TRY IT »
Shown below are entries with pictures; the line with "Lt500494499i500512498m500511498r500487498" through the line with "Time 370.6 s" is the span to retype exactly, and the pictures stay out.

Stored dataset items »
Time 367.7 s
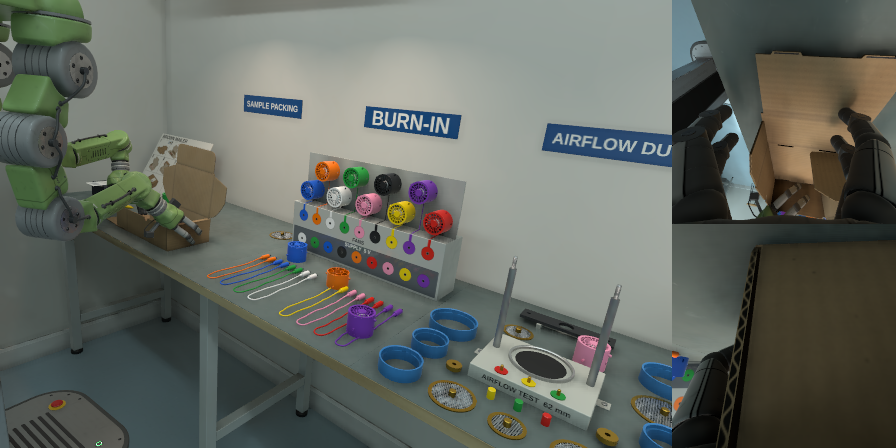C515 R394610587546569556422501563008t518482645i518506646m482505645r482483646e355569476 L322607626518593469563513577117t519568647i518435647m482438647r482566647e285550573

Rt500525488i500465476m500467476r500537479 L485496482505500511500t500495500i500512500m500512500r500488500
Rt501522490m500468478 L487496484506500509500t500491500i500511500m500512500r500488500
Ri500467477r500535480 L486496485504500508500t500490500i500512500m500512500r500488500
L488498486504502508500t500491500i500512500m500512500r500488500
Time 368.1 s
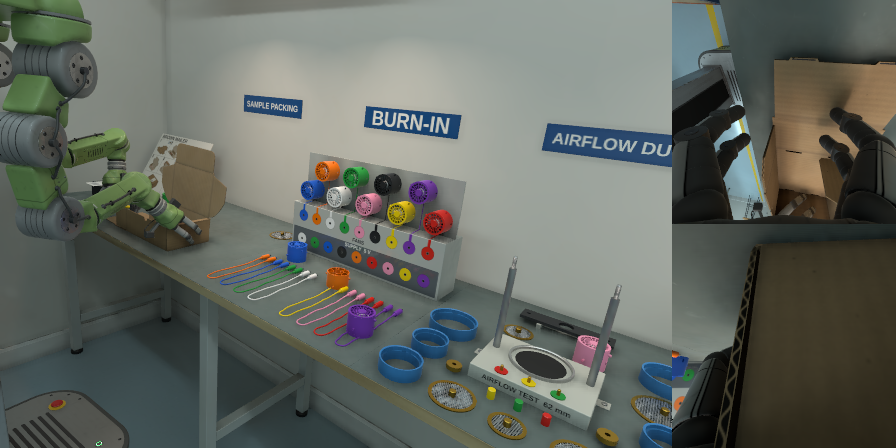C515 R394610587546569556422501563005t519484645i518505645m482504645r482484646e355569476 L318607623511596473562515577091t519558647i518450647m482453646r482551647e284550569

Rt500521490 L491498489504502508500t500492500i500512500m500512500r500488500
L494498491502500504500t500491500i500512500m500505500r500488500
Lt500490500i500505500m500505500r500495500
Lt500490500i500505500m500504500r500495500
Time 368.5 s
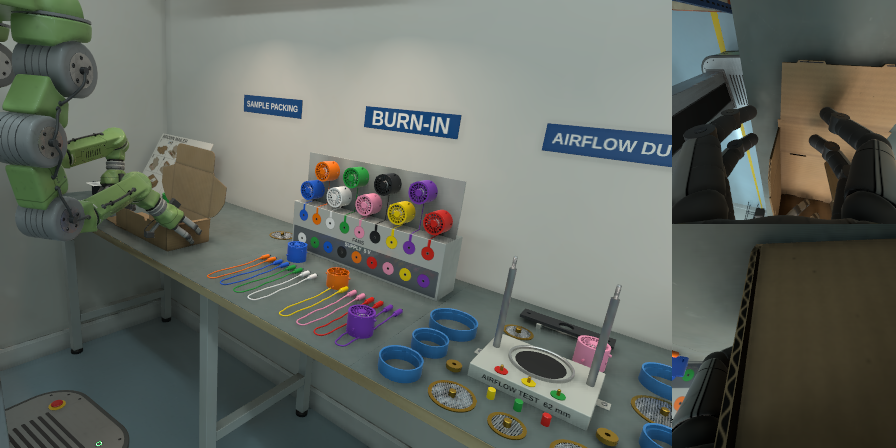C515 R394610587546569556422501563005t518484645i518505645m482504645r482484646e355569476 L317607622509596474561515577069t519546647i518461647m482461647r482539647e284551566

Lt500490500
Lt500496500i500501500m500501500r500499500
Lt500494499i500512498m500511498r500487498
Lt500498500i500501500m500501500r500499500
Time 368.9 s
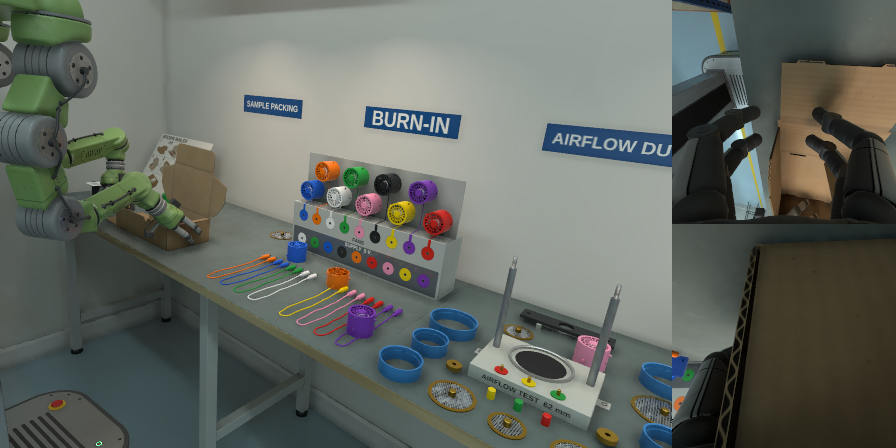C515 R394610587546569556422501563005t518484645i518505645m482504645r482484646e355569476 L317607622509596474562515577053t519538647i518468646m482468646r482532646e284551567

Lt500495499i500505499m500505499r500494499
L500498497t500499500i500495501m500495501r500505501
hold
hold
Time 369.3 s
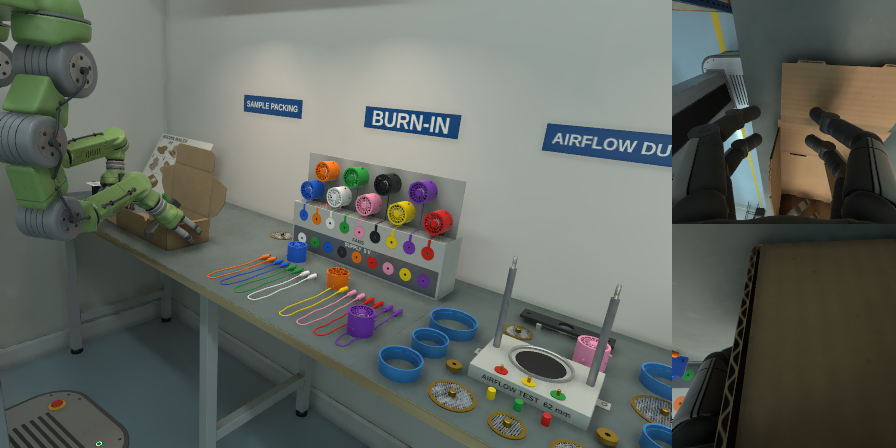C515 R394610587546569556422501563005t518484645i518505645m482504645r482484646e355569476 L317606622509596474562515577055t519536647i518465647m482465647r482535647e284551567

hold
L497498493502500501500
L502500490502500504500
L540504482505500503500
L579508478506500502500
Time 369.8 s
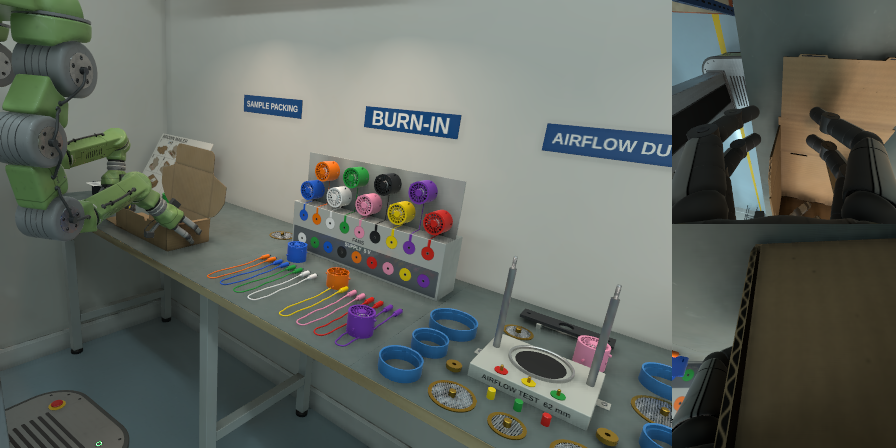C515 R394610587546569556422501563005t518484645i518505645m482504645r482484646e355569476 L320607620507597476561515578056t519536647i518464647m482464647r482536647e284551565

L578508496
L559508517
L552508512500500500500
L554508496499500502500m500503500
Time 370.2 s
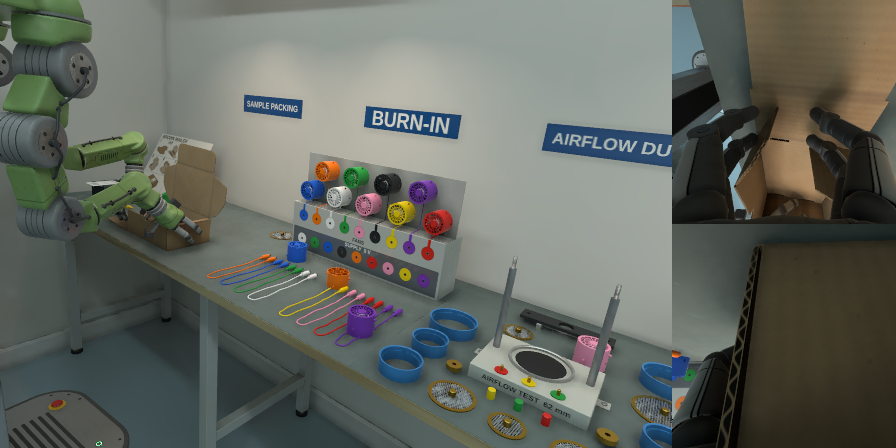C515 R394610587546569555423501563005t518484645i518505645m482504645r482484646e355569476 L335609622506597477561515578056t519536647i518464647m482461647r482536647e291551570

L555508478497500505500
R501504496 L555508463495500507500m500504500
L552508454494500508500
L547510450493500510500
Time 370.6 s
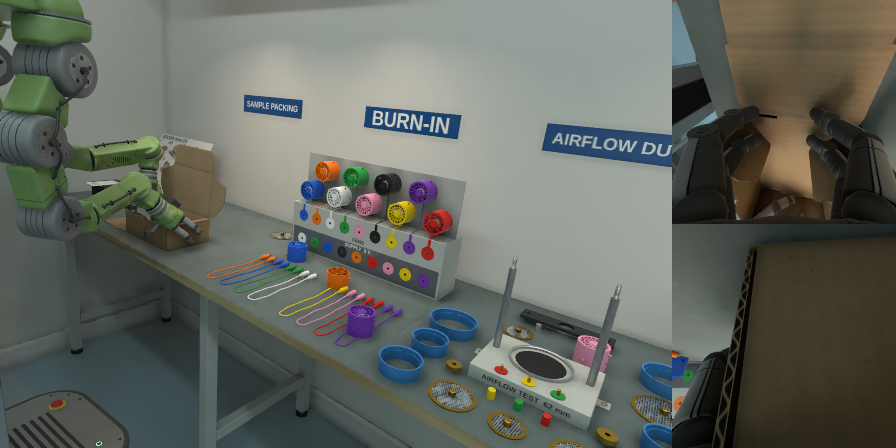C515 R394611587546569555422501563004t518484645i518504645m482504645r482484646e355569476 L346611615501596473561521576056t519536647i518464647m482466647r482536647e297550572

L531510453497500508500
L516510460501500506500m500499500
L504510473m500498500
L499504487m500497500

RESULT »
Lt500494499i500512498m500511498r500487498
Lt500498500i500501500m500501500r500499500
Time 368.9 s
C515 R394610587546569556422501563005t518484645i518505645m482504645r482484646e355569476 L317607622509596474562515577053t519538647i518468646m482468646r482532646e284551567

Lt500495499i500505499m500505499r500494499
L500498497t500499500i500495501m500495501r500505501
hold
hold
Time 369.3 s
C515 R394610587546569556422501563005t518484645i518505645m482504645r482484646e355569476 L317606622509596474562515577055t519536647i518465647m482465647r482535647e284551567

hold
L497498493502500501500
L502500490502500504500
L540504482505500503500
L579508478506500502500
Time 369.8 s
C515 R394610587546569556422501563005t518484645i518505645m482504645r482484646e355569476 L320607620507597476561515578056t519536647i518464647m482464647r482536647e284551565

L578508496
L559508517
L552508512500500500500
L554508496499500502500m500503500
Time 370.2 s
C515 R394610587546569555423501563005t518484645i518505645m482504645r482484646e355569476 L335609622506597477561515578056t519536647i518464647m482461647r482536647e291551570

L555508478497500505500
R501504496 L555508463495500507500m500504500
L552508454494500508500
L547510450493500510500
Time 370.6 s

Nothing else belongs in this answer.